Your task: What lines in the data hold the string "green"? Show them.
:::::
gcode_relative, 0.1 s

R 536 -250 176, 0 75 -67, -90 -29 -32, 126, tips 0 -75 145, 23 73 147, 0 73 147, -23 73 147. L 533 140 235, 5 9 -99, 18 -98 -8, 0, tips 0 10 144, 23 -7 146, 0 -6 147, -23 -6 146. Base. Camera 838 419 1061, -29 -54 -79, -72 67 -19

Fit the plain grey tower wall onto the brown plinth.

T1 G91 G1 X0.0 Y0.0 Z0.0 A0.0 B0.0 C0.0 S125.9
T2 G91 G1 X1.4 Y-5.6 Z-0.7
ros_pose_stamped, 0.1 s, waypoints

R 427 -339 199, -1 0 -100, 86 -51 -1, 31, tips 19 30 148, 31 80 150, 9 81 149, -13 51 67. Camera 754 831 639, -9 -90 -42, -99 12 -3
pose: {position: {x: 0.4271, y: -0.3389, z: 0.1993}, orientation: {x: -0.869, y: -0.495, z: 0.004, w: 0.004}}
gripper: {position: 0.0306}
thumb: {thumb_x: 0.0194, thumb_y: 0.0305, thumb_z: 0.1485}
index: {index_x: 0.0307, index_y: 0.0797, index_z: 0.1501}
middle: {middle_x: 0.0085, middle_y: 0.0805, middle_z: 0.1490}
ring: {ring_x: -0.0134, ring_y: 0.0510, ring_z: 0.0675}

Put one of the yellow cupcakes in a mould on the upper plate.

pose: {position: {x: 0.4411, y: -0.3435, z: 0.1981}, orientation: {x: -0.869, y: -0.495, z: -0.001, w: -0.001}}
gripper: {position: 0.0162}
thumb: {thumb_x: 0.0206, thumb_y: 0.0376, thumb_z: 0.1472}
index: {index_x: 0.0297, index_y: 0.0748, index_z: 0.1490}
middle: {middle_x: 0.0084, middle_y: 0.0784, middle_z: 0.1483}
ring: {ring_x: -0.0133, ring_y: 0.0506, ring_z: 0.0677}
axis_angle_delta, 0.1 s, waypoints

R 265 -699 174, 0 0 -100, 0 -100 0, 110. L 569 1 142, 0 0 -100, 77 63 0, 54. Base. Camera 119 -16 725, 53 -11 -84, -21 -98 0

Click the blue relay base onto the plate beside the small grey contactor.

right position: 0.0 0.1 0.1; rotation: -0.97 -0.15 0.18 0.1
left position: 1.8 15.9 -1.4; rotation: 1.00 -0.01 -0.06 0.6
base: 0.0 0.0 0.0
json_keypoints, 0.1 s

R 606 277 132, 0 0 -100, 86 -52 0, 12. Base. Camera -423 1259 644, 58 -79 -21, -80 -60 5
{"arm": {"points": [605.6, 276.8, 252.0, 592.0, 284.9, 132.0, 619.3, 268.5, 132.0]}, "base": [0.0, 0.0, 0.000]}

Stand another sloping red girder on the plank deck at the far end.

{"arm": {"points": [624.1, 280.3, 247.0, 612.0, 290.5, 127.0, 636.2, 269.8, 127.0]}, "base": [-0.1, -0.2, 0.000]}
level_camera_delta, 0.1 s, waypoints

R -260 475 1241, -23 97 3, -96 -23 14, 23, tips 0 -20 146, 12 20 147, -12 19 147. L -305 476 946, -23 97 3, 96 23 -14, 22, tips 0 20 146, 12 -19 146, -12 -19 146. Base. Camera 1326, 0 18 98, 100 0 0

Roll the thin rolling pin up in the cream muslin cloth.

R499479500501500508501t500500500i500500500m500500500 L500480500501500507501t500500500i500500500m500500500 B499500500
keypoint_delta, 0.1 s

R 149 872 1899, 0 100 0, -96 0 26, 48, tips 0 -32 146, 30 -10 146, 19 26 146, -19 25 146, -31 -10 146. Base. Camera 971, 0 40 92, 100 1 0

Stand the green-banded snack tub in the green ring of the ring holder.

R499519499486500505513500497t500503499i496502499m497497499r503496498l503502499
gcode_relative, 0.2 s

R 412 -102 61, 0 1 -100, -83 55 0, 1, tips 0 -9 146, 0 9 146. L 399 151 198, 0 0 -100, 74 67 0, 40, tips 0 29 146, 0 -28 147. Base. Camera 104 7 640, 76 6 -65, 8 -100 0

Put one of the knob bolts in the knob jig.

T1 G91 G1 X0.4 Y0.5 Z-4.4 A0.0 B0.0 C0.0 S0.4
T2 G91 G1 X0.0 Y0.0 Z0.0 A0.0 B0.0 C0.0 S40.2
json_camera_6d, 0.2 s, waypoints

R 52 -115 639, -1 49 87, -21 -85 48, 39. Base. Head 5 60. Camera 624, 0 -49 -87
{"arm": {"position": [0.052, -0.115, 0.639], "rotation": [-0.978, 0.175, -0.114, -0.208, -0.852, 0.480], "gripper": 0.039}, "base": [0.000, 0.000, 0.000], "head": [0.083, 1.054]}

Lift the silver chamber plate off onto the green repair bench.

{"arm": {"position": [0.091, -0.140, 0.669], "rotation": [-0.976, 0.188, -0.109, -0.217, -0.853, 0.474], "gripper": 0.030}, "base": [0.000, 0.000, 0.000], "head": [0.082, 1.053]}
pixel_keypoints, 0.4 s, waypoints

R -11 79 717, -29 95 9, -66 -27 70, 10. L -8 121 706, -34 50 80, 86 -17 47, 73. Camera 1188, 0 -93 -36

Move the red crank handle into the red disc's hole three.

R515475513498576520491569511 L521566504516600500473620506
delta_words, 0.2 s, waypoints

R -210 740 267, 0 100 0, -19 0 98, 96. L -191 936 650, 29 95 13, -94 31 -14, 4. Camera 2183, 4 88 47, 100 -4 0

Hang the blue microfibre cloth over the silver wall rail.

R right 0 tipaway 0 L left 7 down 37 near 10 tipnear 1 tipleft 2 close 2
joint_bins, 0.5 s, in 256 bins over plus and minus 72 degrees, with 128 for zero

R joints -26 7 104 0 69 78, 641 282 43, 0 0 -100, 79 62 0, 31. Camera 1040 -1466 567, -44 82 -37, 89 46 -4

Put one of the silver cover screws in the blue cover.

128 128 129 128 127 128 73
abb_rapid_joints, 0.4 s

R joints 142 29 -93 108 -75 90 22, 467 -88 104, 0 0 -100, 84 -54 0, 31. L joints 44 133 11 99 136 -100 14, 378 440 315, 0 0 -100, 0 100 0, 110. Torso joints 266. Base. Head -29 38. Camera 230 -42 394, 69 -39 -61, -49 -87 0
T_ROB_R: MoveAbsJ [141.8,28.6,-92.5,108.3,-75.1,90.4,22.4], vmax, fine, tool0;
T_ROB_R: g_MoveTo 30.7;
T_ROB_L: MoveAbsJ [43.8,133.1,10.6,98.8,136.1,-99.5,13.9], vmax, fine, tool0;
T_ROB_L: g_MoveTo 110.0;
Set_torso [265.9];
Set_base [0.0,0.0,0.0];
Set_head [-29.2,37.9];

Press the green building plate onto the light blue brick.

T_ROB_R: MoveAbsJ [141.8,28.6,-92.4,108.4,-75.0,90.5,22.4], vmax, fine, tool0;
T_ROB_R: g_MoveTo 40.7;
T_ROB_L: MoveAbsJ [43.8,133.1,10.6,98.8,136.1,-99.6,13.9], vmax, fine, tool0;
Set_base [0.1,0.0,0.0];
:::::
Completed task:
Stand the green-banded snack tub in the green ring of the ring holder.
Lift the silver chamber plate off onto the green repair bench.
Press the green building plate onto the light blue brick.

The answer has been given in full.